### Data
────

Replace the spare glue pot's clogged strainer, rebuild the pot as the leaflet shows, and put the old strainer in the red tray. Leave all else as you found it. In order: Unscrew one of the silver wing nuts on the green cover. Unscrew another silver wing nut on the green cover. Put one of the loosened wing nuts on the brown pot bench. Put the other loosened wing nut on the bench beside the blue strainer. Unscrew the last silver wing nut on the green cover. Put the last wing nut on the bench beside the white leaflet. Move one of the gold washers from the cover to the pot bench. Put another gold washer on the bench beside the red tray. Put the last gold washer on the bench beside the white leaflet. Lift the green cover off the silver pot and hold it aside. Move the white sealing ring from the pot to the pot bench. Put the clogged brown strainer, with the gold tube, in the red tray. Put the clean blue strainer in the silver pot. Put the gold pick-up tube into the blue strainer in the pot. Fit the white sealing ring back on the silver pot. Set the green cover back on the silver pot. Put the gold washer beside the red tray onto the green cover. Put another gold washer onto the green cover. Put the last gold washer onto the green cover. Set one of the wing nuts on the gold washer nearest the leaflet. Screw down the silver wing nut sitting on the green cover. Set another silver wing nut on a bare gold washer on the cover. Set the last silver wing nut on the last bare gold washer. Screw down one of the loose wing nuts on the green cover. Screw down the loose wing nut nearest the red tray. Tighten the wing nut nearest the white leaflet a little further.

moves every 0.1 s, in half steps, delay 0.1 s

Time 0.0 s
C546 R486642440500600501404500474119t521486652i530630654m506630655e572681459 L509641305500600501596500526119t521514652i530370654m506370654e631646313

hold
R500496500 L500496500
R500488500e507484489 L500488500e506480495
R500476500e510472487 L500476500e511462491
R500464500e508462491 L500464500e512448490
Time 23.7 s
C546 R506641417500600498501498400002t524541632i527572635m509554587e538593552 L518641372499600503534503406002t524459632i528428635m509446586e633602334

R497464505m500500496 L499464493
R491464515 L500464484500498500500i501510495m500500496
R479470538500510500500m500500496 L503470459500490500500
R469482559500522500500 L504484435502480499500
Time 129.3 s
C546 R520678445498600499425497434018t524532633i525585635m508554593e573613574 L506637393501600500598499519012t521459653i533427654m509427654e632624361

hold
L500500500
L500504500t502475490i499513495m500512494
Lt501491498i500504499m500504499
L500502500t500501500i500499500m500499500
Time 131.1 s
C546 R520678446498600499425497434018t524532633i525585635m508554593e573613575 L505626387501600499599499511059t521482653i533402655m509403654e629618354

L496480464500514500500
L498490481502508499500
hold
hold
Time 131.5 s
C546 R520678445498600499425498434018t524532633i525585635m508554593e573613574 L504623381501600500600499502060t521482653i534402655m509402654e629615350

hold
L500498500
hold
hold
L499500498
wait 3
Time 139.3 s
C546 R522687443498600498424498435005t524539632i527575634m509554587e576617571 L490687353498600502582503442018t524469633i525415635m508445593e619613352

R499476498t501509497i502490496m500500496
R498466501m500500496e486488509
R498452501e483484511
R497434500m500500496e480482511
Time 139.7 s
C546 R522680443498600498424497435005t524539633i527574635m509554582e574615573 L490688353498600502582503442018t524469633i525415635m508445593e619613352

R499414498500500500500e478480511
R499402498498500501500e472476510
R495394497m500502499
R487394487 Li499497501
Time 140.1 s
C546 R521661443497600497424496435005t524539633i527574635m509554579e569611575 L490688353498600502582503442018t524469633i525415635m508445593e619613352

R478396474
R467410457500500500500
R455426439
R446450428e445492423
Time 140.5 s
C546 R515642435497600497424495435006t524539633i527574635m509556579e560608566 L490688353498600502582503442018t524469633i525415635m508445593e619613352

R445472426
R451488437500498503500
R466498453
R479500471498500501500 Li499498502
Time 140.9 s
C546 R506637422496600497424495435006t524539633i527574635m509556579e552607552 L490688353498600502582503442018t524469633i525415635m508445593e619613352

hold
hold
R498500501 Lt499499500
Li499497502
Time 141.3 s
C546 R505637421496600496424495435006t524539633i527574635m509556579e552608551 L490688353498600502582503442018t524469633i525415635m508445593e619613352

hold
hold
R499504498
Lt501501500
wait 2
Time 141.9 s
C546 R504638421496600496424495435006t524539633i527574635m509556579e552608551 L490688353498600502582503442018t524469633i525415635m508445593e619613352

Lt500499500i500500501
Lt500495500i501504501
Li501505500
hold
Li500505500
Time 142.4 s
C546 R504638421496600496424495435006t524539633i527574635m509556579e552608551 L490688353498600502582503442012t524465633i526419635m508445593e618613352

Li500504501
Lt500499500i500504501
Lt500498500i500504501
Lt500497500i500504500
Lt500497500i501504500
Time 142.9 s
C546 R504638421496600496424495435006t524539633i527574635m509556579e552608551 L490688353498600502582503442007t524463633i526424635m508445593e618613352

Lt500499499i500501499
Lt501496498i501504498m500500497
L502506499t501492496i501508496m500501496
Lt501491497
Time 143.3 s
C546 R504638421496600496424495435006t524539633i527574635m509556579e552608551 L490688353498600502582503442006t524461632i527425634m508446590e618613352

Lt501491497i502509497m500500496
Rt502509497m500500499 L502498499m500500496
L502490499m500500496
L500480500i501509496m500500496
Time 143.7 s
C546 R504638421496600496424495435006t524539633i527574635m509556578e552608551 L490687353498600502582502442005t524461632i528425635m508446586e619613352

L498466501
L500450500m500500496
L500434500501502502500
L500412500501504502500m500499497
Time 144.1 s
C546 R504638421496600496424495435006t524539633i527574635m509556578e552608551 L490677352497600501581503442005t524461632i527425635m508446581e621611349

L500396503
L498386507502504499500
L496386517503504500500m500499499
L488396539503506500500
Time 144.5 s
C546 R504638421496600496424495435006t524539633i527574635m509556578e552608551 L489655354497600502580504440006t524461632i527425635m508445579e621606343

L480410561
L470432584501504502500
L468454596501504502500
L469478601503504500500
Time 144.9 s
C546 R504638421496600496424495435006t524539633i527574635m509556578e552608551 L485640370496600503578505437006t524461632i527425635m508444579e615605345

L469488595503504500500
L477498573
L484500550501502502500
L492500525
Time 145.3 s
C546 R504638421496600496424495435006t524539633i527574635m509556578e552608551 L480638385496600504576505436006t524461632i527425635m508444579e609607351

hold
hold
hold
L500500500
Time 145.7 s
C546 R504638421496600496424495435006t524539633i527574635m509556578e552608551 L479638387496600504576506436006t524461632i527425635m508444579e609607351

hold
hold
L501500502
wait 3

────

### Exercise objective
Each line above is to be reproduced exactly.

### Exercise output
Replace the spare glue pot's clogged strainer, rebuild the pot as the leaflet shows, and put the old strainer in the red tray. Leave all else as you found it. In order: Unscrew one of the silver wing nuts on the green cover. Unscrew another silver wing nut on the green cover. Put one of the loosened wing nuts on the brown pot bench. Put the other loosened wing nut on the bench beside the blue strainer. Unscrew the last silver wing nut on the green cover. Put the last wing nut on the bench beside the white leaflet. Move one of the gold washers from the cover to the pot bench. Put another gold washer on the bench beside the red tray. Put the last gold washer on the bench beside the white leaflet. Lift the green cover off the silver pot and hold it aside. Move the white sealing ring from the pot to the pot bench. Put the clogged brown strainer, with the gold tube, in the red tray. Put the clean blue strainer in the silver pot. Put the gold pick-up tube into the blue strainer in the pot. Fit the white sealing ring back on the silver pot. Set the green cover back on the silver pot. Put the gold washer beside the red tray onto the green cover. Put another gold washer onto the green cover. Put the last gold washer onto the green cover. Set one of the wing nuts on the gold washer nearest the leaflet. Screw down the silver wing nut sitting on the green cover. Set another silver wing nut on a bare gold washer on the cover. Set the last silver wing nut on the last bare gold washer. Screw down one of the loose wing nuts on the green cover. Screw down the loose wing nut nearest the red tray. Tighten the wing nut nearest the white leaflet a little further.

moves every 0.1 s, in half steps, delay 0.1 s

Time 0.0 s
C546 R486642440500600501404500474119t521486652i530630654m506630655e572681459 L509641305500600501596500526119t521514652i530370654m506370654e631646313

hold
R500496500 L500496500
R500488500e507484489 L500488500e506480495
R500476500e510472487 L500476500e511462491
R500464500e508462491 L500464500e512448490
Time 23.7 s
C546 R506641417500600498501498400002t524541632i527572635m509554587e538593552 L518641372499600503534503406002t524459632i528428635m509446586e633602334

R497464505m500500496 L499464493
R491464515 L500464484500498500500i501510495m500500496
R479470538500510500500m500500496 L503470459500490500500
R469482559500522500500 L504484435502480499500
Time 129.3 s
C546 R520678445498600499425497434018t524532633i525585635m508554593e573613574 L506637393501600500598499519012t521459653i533427654m509427654e632624361

hold
L500500500
L500504500t502475490i499513495m500512494
Lt501491498i500504499m500504499
L500502500t500501500i500499500m500499500
Time 131.1 s
C546 R520678446498600499425497434018t524532633i525585635m508554593e573613575 L505626387501600499599499511059t521482653i533402655m509403654e629618354

L496480464500514500500
L498490481502508499500
hold
hold
Time 131.5 s
C546 R520678445498600499425498434018t524532633i525585635m508554593e573613574 L504623381501600500600499502060t521482653i534402655m509402654e629615350

hold
L500498500
hold
hold
L499500498
wait 3
Time 139.3 s
C546 R522687443498600498424498435005t524539632i527575634m509554587e576617571 L490687353498600502582503442018t524469633i525415635m508445593e619613352

R499476498t501509497i502490496m500500496
R498466501m500500496e486488509
R498452501e483484511
R497434500m500500496e480482511
Time 139.7 s
C546 R522680443498600498424497435005t524539633i527574635m509554582e574615573 L490688353498600502582503442018t524469633i525415635m508445593e619613352

R499414498500500500500e478480511
R499402498498500501500e472476510
R495394497m500502499
R487394487 Li499497501
Time 140.1 s
C546 R521661443497600497424496435005t524539633i527574635m509554579e569611575 L490688353498600502582503442018t524469633i525415635m508445593e619613352

R478396474
R467410457500500500500
R455426439
R446450428e445492423
Time 140.5 s
C546 R515642435497600497424495435006t524539633i527574635m509556579e560608566 L490688353498600502582503442018t524469633i525415635m508445593e619613352

R445472426
R451488437500498503500
R466498453
R479500471498500501500 Li499498502
Time 140.9 s
C546 R506637422496600497424495435006t524539633i527574635m509556579e552607552 L490688353498600502582503442018t524469633i525415635m508445593e619613352

hold
hold
R498500501 Lt499499500
Li499497502
Time 141.3 s
C546 R505637421496600496424495435006t524539633i527574635m509556579e552608551 L490688353498600502582503442018t524469633i525415635m508445593e619613352

hold
hold
R499504498
Lt501501500
wait 2
Time 141.9 s
C546 R504638421496600496424495435006t524539633i527574635m509556579e552608551 L490688353498600502582503442018t524469633i525415635m508445593e619613352

Lt500499500i500500501
Lt500495500i501504501
Li501505500
hold
Li500505500
Time 142.4 s
C546 R504638421496600496424495435006t524539633i527574635m509556579e552608551 L490688353498600502582503442012t524465633i526419635m508445593e618613352

Li500504501
Lt500499500i500504501
Lt500498500i500504501
Lt500497500i500504500
Lt500497500i501504500
Time 142.9 s
C546 R504638421496600496424495435006t524539633i527574635m509556579e552608551 L490688353498600502582503442007t524463633i526424635m508445593e618613352

Lt500499499i500501499
Lt501496498i501504498m500500497
L502506499t501492496i501508496m500501496
Lt501491497
Time 143.3 s
C546 R504638421496600496424495435006t524539633i527574635m509556579e552608551 L490688353498600502582503442006t524461632i527425634m508446590e618613352

Lt501491497i502509497m500500496
Rt502509497m500500499 L502498499m500500496
L502490499m500500496
L500480500i501509496m500500496
Time 143.7 s
C546 R504638421496600496424495435006t524539633i527574635m509556578e552608551 L490687353498600502582502442005t524461632i528425635m508446586e619613352

L498466501
L500450500m500500496
L500434500501502502500
L500412500501504502500m500499497
Time 144.1 s
C546 R504638421496600496424495435006t524539633i527574635m509556578e552608551 L490677352497600501581503442005t524461632i527425635m508446581e621611349

L500396503
L498386507502504499500
L496386517503504500500m500499499
L488396539503506500500
Time 144.5 s
C546 R504638421496600496424495435006t524539633i527574635m509556578e552608551 L489655354497600502580504440006t524461632i527425635m508445579e621606343

L480410561
L470432584501504502500
L468454596501504502500
L469478601503504500500
Time 144.9 s
C546 R504638421496600496424495435006t524539633i527574635m509556578e552608551 L485640370496600503578505437006t524461632i527425635m508444579e615605345

L469488595503504500500
L477498573
L484500550501502502500
L492500525
Time 145.3 s
C546 R504638421496600496424495435006t524539633i527574635m509556578e552608551 L480638385496600504576505436006t524461632i527425635m508444579e609607351

hold
hold
hold
L500500500
Time 145.7 s
C546 R504638421496600496424495435006t524539633i527574635m509556578e552608551 L479638387496600504576506436006t524461632i527425635m508444579e609607351

hold
hold
L501500502
wait 3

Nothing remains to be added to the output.